Although a variety of marketed tests exist that claim to screen for and detect ovarian cancer, no current screening tests have effectively demonstrated high sensitivity without a large number of inaccurate results.

Women and their physicians may be misled by false claims and rely on inaccurate data to make treatment decisions, according to the FDA.

“For example, some women may receive test results that suggest ovarian cancer even though no cancer is present (a false-positive),” the safety communication said. “These women may undergo additional medical tests and/or unnecessary surgery, and may experience complications related to both. Or, test results may not show ovarian cancer even though cancer is present (a false-negative), which may lead women to delay or not seek surgery or other treatments for ovarian cancer.”

The FDA also recommended against the use of ovarian cancer screening tests for women at high risk for developing ovarian cancer. Inaccurate test results could delay effective preventive treatments for women who show no symptoms, but who are still at increased risk for developing ovarian cancer.

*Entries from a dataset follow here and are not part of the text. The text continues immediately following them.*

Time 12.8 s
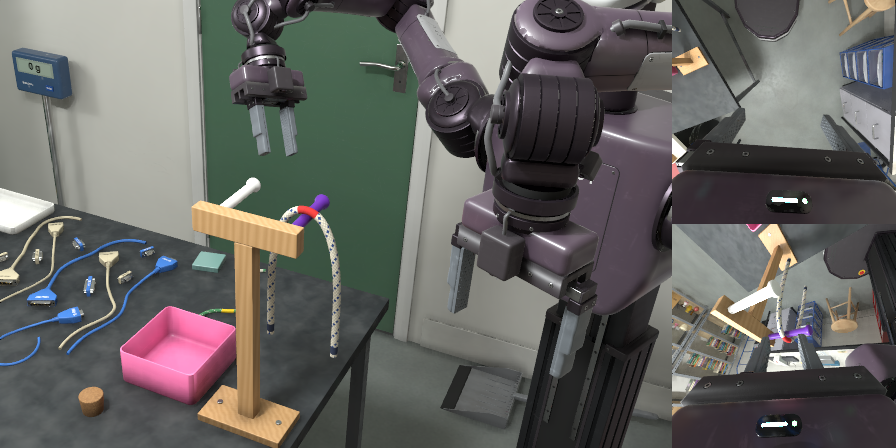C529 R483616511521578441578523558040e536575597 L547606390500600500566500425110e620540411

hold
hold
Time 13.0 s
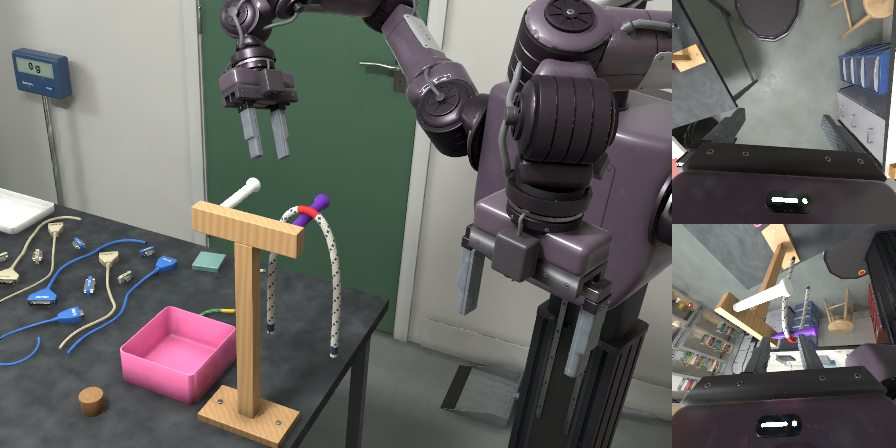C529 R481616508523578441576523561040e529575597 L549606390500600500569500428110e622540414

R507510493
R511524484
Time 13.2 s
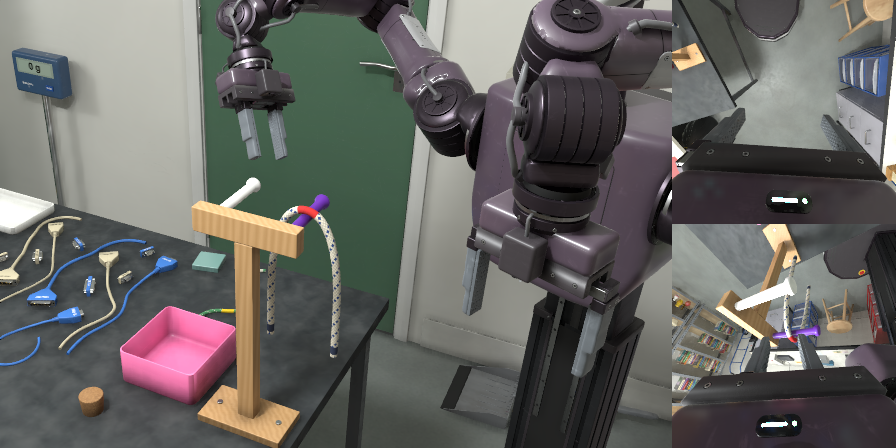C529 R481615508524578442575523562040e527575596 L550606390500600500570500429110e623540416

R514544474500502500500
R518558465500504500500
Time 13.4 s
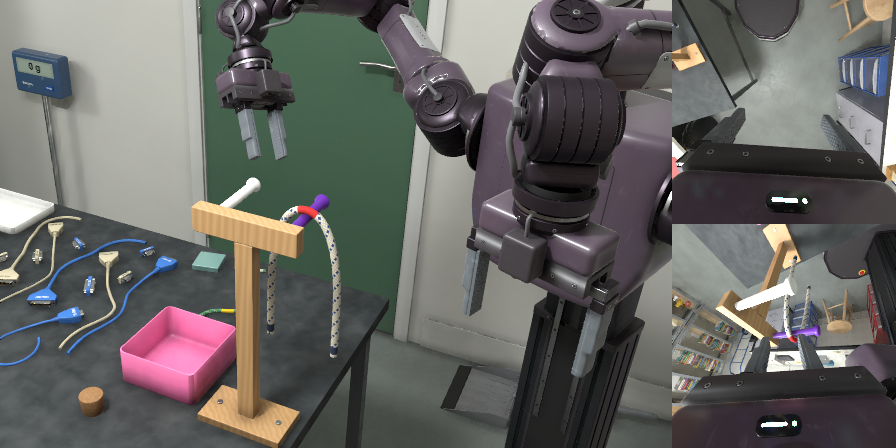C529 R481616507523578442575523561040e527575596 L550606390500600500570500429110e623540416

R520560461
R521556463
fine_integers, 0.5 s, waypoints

“For instance, these women and their doctors may not take appropriate actions to reduce their future risk if they rely on a result that shows no cancer currently present. Yet, this group of women is still at high risk for developing ovarian cancer later based on their gene mutation and/or family history,” the safety communication said.

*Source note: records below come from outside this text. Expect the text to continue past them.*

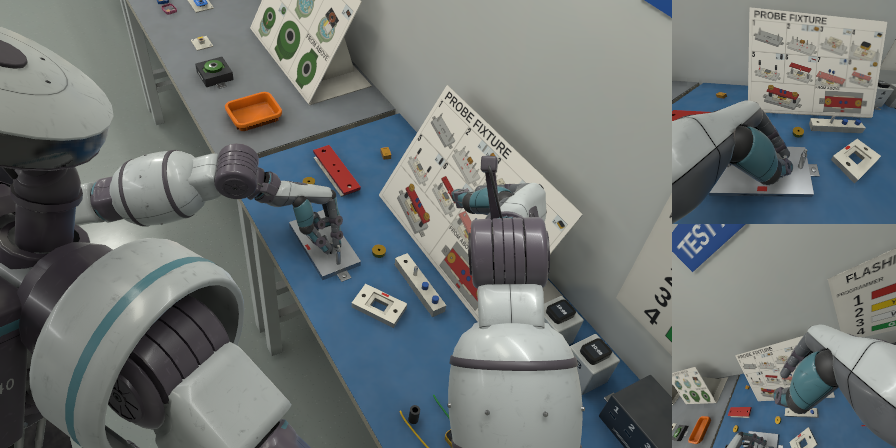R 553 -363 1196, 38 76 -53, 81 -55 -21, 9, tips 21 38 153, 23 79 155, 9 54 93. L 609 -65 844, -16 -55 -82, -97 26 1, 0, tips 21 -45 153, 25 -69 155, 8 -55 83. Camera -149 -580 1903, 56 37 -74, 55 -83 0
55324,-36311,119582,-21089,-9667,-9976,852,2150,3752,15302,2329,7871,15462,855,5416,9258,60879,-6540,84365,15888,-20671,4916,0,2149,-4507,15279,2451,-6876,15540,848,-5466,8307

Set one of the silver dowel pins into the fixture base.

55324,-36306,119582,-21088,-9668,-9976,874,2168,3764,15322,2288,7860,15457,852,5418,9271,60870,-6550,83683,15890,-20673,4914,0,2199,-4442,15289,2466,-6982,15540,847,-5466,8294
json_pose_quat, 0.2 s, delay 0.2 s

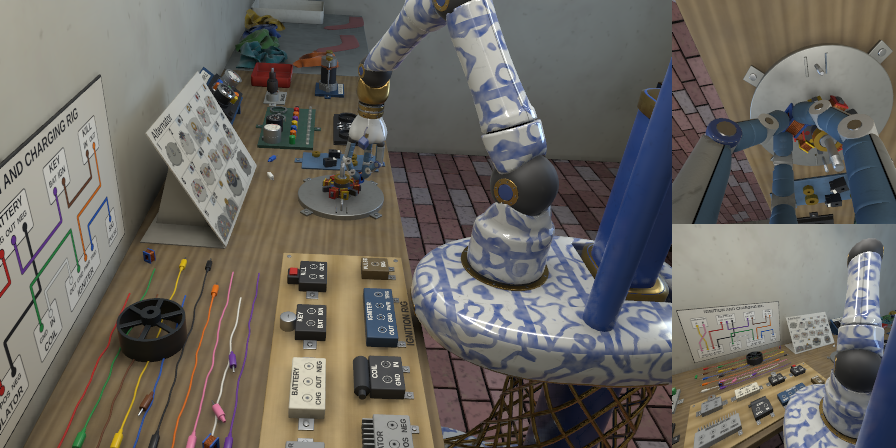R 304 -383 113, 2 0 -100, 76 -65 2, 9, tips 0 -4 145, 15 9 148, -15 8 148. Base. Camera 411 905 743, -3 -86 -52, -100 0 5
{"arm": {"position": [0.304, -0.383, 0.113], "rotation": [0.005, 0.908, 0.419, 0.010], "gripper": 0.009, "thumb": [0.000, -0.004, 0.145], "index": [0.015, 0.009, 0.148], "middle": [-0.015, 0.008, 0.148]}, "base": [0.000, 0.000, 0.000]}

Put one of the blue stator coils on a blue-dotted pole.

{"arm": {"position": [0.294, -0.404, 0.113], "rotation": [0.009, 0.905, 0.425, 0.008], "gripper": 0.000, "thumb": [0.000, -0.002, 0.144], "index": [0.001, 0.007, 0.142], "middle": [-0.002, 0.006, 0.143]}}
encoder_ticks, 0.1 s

The FDA recommended all women:

  • be aware that there is currently no safe and effective ovarian cancer screening test;
  • not rely on ovarian cancer screening test results to make health or treatment decisions; and
  • talk to their physician about ways to reduce the risk for developing ovarian cancer, particularly in patients with a family history of ovarian cancer, or those with BRCA1 or BRCA2 genetic mutations.

In addition, the FDA suggested physicians avoid recommending or using ovarian cancer screening tests in the general population of women and to consider referring women at high risk for developing ovarian cancer to a genetic counselor or gynecologic oncologist, or other appropriate health care providers for more specialized care.